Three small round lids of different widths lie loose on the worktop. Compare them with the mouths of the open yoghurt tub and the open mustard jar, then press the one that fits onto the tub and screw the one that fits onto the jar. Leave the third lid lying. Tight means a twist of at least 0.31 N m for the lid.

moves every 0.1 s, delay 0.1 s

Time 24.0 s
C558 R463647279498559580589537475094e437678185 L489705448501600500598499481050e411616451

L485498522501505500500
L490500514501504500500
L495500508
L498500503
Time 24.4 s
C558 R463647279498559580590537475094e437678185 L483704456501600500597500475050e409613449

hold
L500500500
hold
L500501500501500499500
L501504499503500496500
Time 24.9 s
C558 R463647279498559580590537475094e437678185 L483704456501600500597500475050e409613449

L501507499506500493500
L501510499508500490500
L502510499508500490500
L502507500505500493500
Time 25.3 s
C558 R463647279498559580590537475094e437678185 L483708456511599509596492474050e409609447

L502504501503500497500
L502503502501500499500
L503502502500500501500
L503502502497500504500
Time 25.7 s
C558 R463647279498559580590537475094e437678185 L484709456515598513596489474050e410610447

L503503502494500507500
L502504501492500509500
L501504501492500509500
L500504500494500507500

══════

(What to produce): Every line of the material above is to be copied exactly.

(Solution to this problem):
Three small round lids of different widths lie loose on the worktop. Compare them with the mouths of the open yoghurt tub and the open mustard jar, then press the one that fits onto the tub and screw the one that fits onto the jar. Leave the third lid lying. Tight means a twist of at least 0.31 N m for the lid.

moves every 0.1 s, delay 0.1 s

Time 24.0 s
C558 R463647279498559580589537475094e437678185 L489705448501600500598499481050e411616451

L485498522501505500500
L490500514501504500500
L495500508
L498500503
Time 24.4 s
C558 R463647279498559580590537475094e437678185 L483704456501600500597500475050e409613449

hold
L500500500
hold
L500501500501500499500
L501504499503500496500
Time 24.9 s
C558 R463647279498559580590537475094e437678185 L483704456501600500597500475050e409613449

L501507499506500493500
L501510499508500490500
L502510499508500490500
L502507500505500493500
Time 25.3 s
C558 R463647279498559580590537475094e437678185 L483708456511599509596492474050e409609447

L502504501503500497500
L502503502501500499500
L503502502500500501500
L503502502497500504500
Time 25.7 s
C558 R463647279498559580590537475094e437678185 L484709456515598513596489474050e410610447

L503503502494500507500
L502504501492500509500
L501504501492500509500
L500504500494500507500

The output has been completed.